Run the following demo program:

Observe how we force the example hash table behavior by using the constructor call with all parameters:

OpenHashSet<String> set = new OpenHashSet<>(11, .9F);

LinkedHashSet

The purpose of the LinkedHashSet object, as we have seen, is to keep track of the entry order of elements while retaining its O(1) time for the lookup-based operations. The way to achieve this effect is to maintain, in addition to the hash table, a (doubly) linked list to hold the actual elements.

The contains, add, and remove operations use the hash table and so are O(1) (constant-time) operations. The major difference between HashSet and LinkedHashSet is how the iterator (and thereby print and for-loop accesses) works.
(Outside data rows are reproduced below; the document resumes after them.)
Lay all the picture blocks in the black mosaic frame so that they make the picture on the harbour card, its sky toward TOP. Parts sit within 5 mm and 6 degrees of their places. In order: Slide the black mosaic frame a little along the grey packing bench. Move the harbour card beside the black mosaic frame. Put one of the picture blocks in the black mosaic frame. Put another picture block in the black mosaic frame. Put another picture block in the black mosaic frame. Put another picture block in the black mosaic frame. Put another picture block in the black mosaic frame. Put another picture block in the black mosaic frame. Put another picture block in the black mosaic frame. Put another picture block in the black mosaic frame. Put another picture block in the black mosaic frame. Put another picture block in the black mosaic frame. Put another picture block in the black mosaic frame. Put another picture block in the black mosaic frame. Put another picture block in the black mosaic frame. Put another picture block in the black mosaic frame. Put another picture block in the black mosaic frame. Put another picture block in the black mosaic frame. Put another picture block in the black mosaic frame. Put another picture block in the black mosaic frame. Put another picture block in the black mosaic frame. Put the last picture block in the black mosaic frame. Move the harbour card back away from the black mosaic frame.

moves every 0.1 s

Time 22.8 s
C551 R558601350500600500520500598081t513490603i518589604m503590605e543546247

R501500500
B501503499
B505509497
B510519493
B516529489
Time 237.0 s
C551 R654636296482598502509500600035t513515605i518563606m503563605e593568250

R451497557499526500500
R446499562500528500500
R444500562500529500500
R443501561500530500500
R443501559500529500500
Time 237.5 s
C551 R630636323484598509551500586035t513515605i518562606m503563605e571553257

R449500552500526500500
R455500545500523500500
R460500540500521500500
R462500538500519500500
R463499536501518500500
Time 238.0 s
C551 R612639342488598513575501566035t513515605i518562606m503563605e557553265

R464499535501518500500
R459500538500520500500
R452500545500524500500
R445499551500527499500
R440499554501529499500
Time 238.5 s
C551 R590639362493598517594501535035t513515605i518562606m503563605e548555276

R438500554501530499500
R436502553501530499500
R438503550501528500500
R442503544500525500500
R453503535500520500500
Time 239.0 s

With a HashSet, the iterator delivers the elements in no particular order, say, down the array and across the Node chains. In contrast, the LinkedHashSet uses the built-in linked list to iterate over the elements.

As an example, we'll revisit the hash entries into a table of capacity 11:

element       index
-------       -----
"music"         2
"beer"          5
"afterlife"     9
"wisdom"        4
"politics"      10
"theater"       2
"schools"       1
"painting"      5
"fear"          3

Here is a depiction of the underlying structure:

What is being suggested is the following additions/modifications to the node structure:

private class ListNode<E> {
  E data;
  ListNode<E> next;
  ListNode<E> prev;
  ListNode(E data, ListNode<E> next, ListNode<E> prev) {
    this.data = data;
    this.next = next;
    this.prev = prev;
  }
}
 
private static class Node<E> {
  ListNode<E> ptr;
  Node<E> next;
  Node(ListNode ptr, Node<E> next) {
    this.ptr = ptr;
    this.next = next;
  }
}
 
private ListNode<E> first, last;

In particular, the newly create ListNode inner class is used for the doubly-linked list which maintains the entry order of elements. Within the hash table, the Node class has been modified so that the ptr field is a pointer to the ListNode which contains the actual data. What the letters A, B, C, etc., are suggesting are pointers within the Node elements to the appropriate ListNode element, e.g., like this entry for "schools":

Without going into details, here is an outline of the operations:

contains(obj):
while moving through the pointer chain in the hash table, the test for equality now becomes this:
```
if (n.ptr.data.equals(obj))
```
rehash:
Simply traverse the linked list, adding each node p into the newly created hash table according the index hash(p.data).
add(elt):
After testing contains, do an addLast(elt) on the linked list, retrieving a pointer, p to the added ListNode node, then:
```
bucket[index] = new Node(p, bucket[index]);
```
remove(obj):
After testing contains, obtain the ListNode pointer p for the obj in the linked list. Using p.next and p.prev we can reroute the linked list around p, thereby removing it. A useful helper function is this modification of contains:
```
private Node<E> search(Object obj) {
  int index = hash(obj);
  Node<E> n = bucket[index];
  while (n != null) {
    if ( n.ptr.data.equals(obj) ) { 
      break;
    } 
    else {
      n = n.next;
    }
  }
  return n;
}
```
Invoking Node<E> n = search(obj) indicates whether contains should be true or not by testing n != null; furthermore ListNode p = n.ptr becomes the ListNode we want to remove from the linked list.